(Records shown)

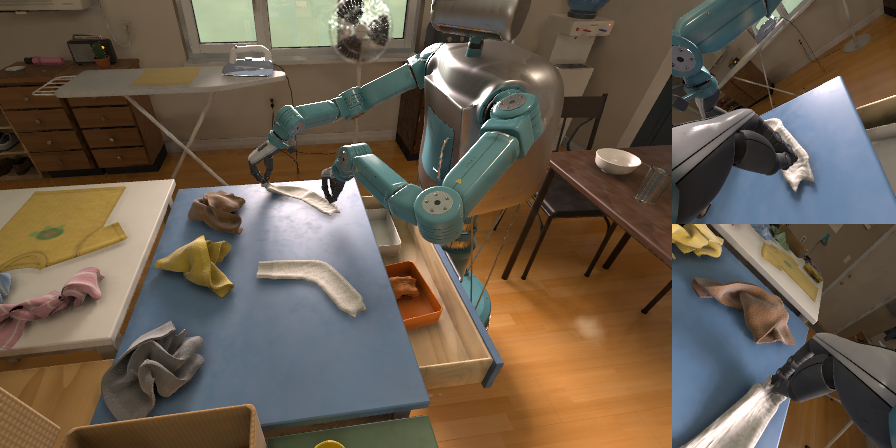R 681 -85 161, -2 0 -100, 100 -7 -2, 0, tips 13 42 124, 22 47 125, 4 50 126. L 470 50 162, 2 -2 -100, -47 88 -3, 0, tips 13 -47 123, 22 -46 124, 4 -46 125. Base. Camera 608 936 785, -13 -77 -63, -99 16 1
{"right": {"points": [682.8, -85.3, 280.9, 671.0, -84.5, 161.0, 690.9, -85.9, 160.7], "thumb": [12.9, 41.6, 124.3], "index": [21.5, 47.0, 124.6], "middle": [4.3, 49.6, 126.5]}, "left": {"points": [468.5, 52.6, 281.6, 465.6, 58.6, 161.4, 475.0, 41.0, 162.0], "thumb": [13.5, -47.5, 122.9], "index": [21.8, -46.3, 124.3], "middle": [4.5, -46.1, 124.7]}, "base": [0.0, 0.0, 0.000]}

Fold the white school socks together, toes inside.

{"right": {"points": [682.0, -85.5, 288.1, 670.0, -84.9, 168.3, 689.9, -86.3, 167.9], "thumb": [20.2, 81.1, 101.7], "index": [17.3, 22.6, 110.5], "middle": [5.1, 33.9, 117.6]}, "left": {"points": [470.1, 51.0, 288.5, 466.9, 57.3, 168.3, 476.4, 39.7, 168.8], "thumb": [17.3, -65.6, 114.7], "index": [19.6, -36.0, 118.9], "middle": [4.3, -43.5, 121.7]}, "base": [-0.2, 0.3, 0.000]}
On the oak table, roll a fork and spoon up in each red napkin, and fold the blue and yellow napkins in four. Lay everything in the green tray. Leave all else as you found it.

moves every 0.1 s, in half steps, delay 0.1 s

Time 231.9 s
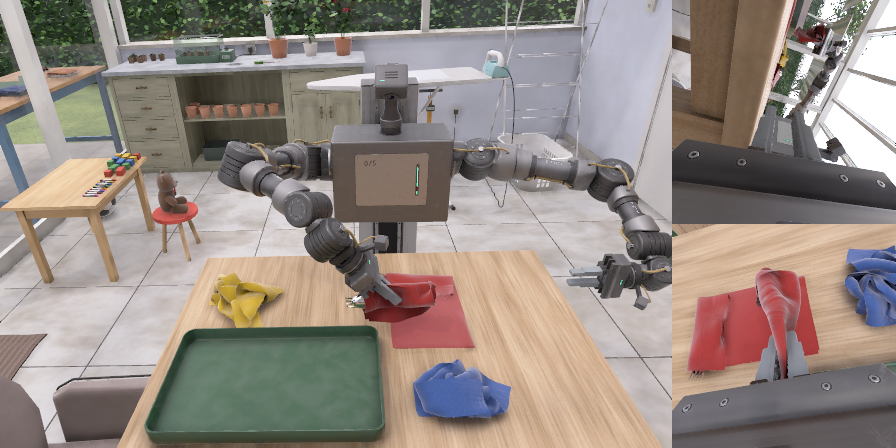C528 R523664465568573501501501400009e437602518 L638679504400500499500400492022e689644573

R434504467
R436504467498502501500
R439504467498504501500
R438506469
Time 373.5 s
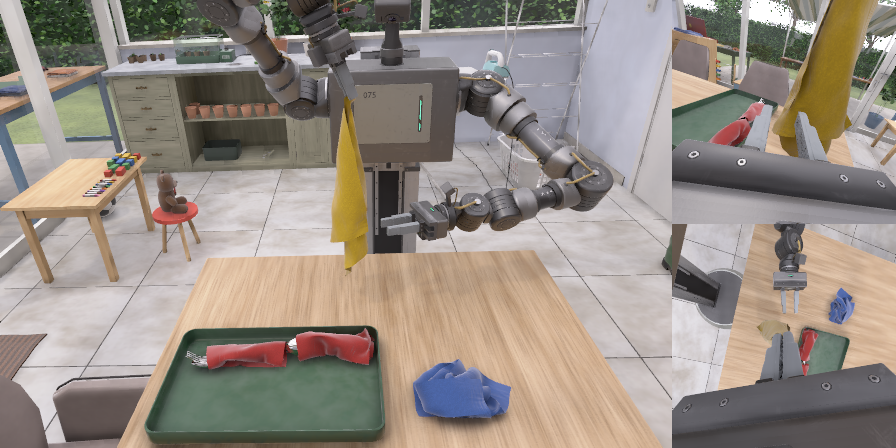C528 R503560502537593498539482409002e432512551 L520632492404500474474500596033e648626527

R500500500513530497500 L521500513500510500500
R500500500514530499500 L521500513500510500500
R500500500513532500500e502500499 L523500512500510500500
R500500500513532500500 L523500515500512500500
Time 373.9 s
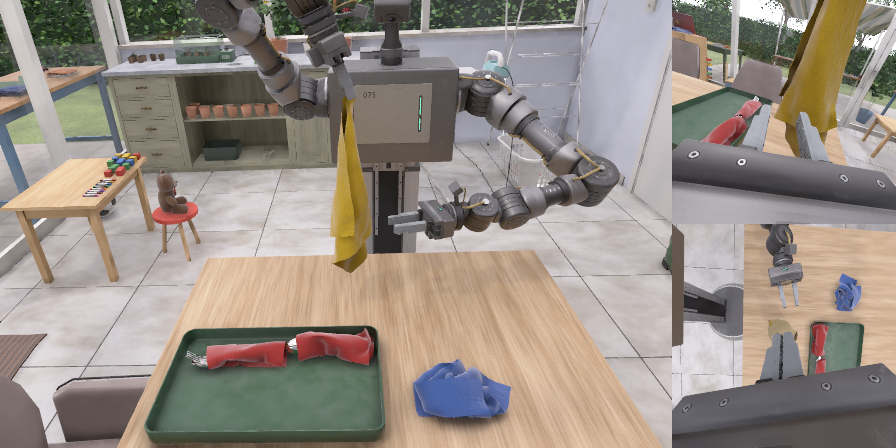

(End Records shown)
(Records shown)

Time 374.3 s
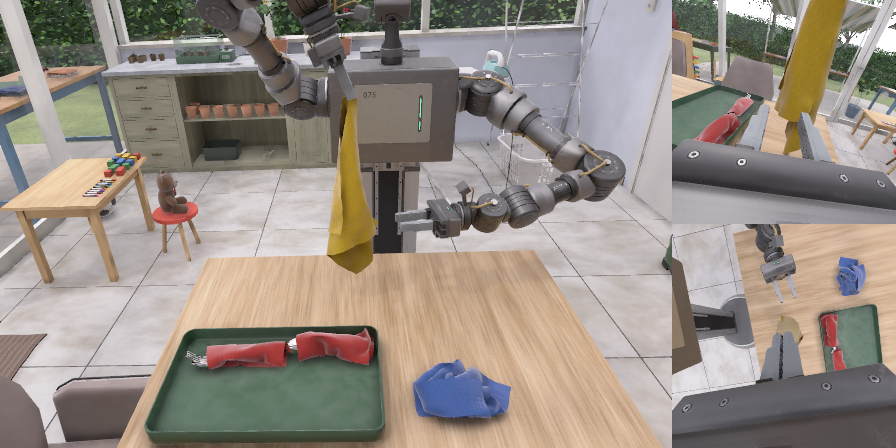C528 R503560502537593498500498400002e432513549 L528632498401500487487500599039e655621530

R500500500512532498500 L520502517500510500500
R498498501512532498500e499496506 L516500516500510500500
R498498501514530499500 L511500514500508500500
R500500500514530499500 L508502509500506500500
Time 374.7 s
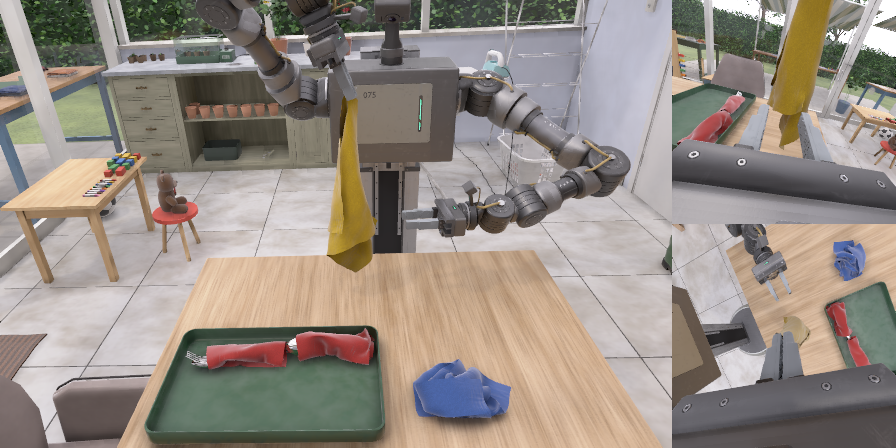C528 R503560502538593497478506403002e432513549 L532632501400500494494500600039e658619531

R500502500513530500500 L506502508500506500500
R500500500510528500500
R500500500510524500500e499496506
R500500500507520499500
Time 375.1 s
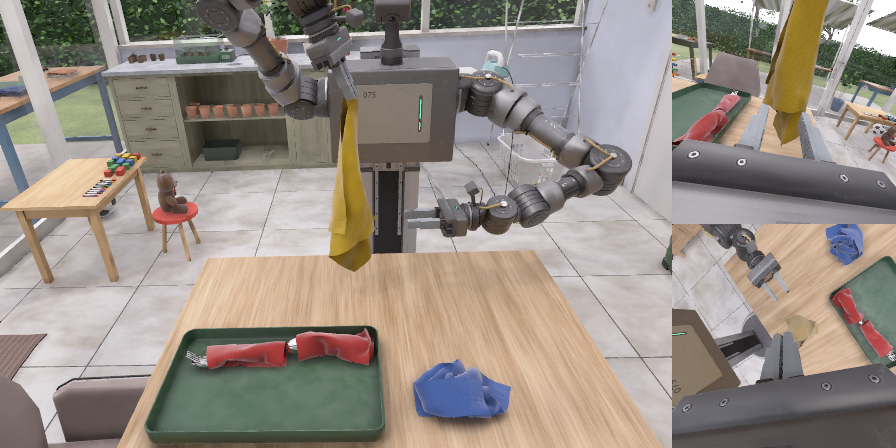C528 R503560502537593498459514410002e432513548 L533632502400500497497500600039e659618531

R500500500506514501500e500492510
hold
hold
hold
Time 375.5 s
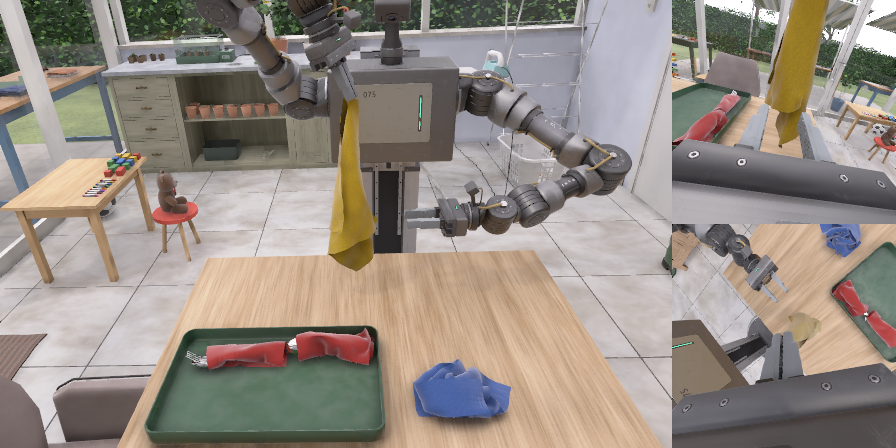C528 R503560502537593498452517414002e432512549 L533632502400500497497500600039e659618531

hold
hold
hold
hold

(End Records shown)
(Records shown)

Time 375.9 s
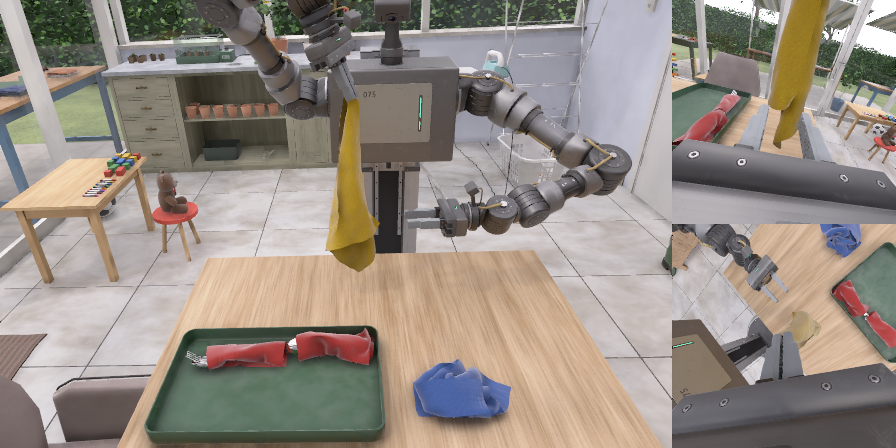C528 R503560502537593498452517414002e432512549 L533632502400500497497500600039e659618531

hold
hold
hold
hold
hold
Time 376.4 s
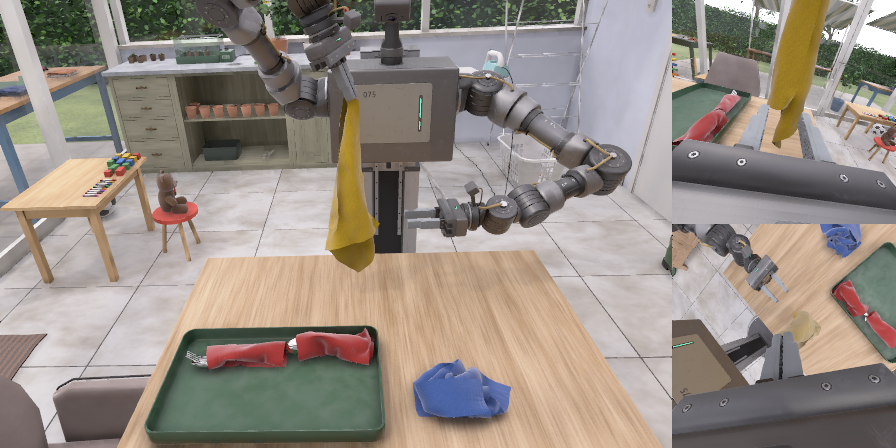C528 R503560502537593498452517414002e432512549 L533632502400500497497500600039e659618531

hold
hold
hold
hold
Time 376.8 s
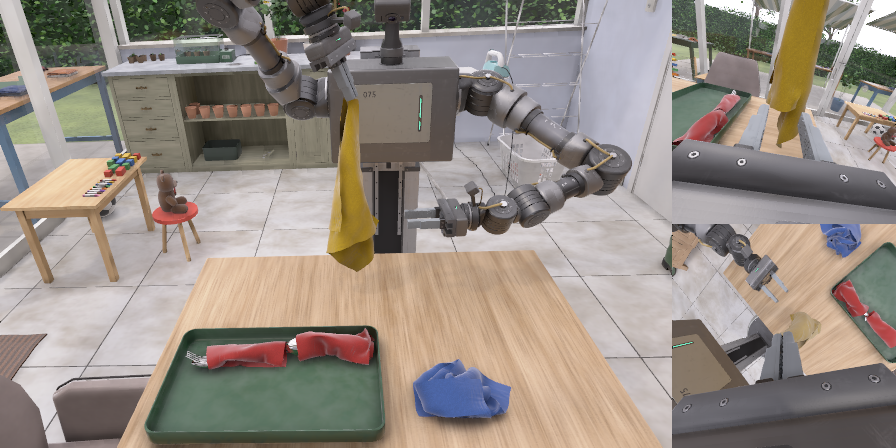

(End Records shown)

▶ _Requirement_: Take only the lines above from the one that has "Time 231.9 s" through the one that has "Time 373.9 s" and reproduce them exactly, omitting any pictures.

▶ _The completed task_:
Time 231.9 s
C528 R523664465568573501501501400009e437602518 L638679504400500499500400492022e689644573

R434504467
R436504467498502501500
R439504467498504501500
R438506469
Time 373.5 s
C528 R503560502537593498539482409002e432512551 L520632492404500474474500596033e648626527

R500500500513530497500 L521500513500510500500
R500500500514530499500 L521500513500510500500
R500500500513532500500e502500499 L523500512500510500500
R500500500513532500500 L523500515500512500500
Time 373.9 s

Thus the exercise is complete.